Il settore manifatturiero, che è portante per l’economia italiana, mostra da tempo segnali di crisi causati da una molteplicità di fattori: riduzione dell’export dell’industria tedesca che importa componenti prodotte in Italia; ritardo nell’adeguamento tecnologico; difficoltà di accesso al credito per le unità produttive più piccole e, in generale, di reperimento di capitali per la crescita; complessivamente, vulnerabilità crescente alla rivoluzione (eco)tecnologica in atto globalmente.
Da un lato, il sistema industriale è ancora forte e con capacità competitive formidabili. Dall’altro, senza una politica che metta al centro l’industria, e si concentri sulle specificità di quella medio-piccola, questa è destinata a subire crisi competitive destabilizzando l’intero sistema economico. Il Governo sta predisponendo un progetto di bilancio 2020 che concede solo incentivi fiscali insufficienti all’adeguamento tecnologico 4.0 e niente altro di rilevante in termini di politica industriale, pur positivo il tentativo di ridurre il prelievo fiscale nelle buste paga.
Si può comprendere che le condizioni di finanza pubblica non lascino grande spazio a stimolazioni. Ma è incomprensibile che non aumentino quelle per l’adeguamento tecnologico, tagliando spesa pubblica improduttiva, e, soprattutto, l’inerzia al riguardo di misure qualitative con grande efficacia che potrebbero essere fatte senza spesa, contando sul fatto che in Italia i capitali privati e le competenze ci sono e che si tratta solo di connetterli con norme e veicoli adeguati.
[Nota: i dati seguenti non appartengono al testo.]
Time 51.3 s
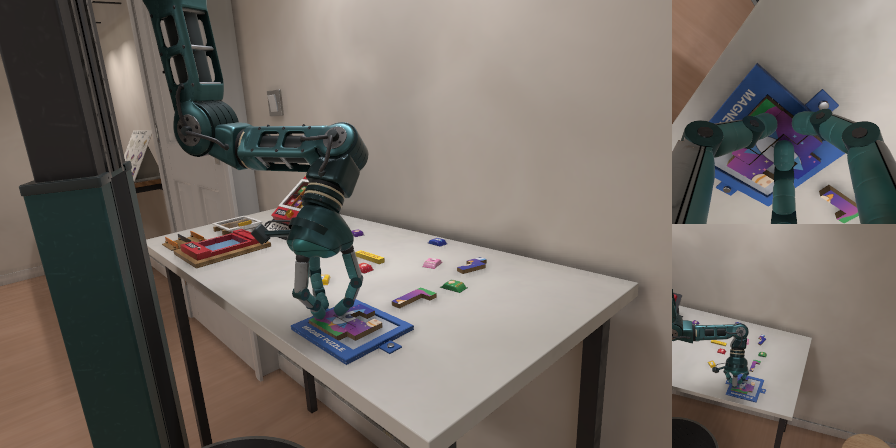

Esempi. La relazione tra imprese e ricerca universitaria è ancora ostacolata da barriere burocratiche sul lato delle università: rimuoverle totalmente darebbe alle imprese un accesso facilitato alla tecnologia. Molte piccole e medie aziende fanno fatica a trovare capitali di investimento per finanziare l’espansione. Creare società di investimento semplificate e un segmento di pre-quotazione per piccole imprese darebbe a migliaia di queste la possibilità di reperire capitali in cambio di azioni o quote societarie, considerando che su circa 4mila miliardi di risparmio italiano ora meno dell’1% è investito nel sistema produttivo italiano. Creare contratti di lavoro semplificato e flessibile favorirebbe l’ingaggio di giovani in start-up. Ecc.
In sintesi, mettere al centro l’industria significa, oltre a ridurne i costi, lasciarla il più libera possibile e facilitare gli strumenti per la sua capitalizzazione.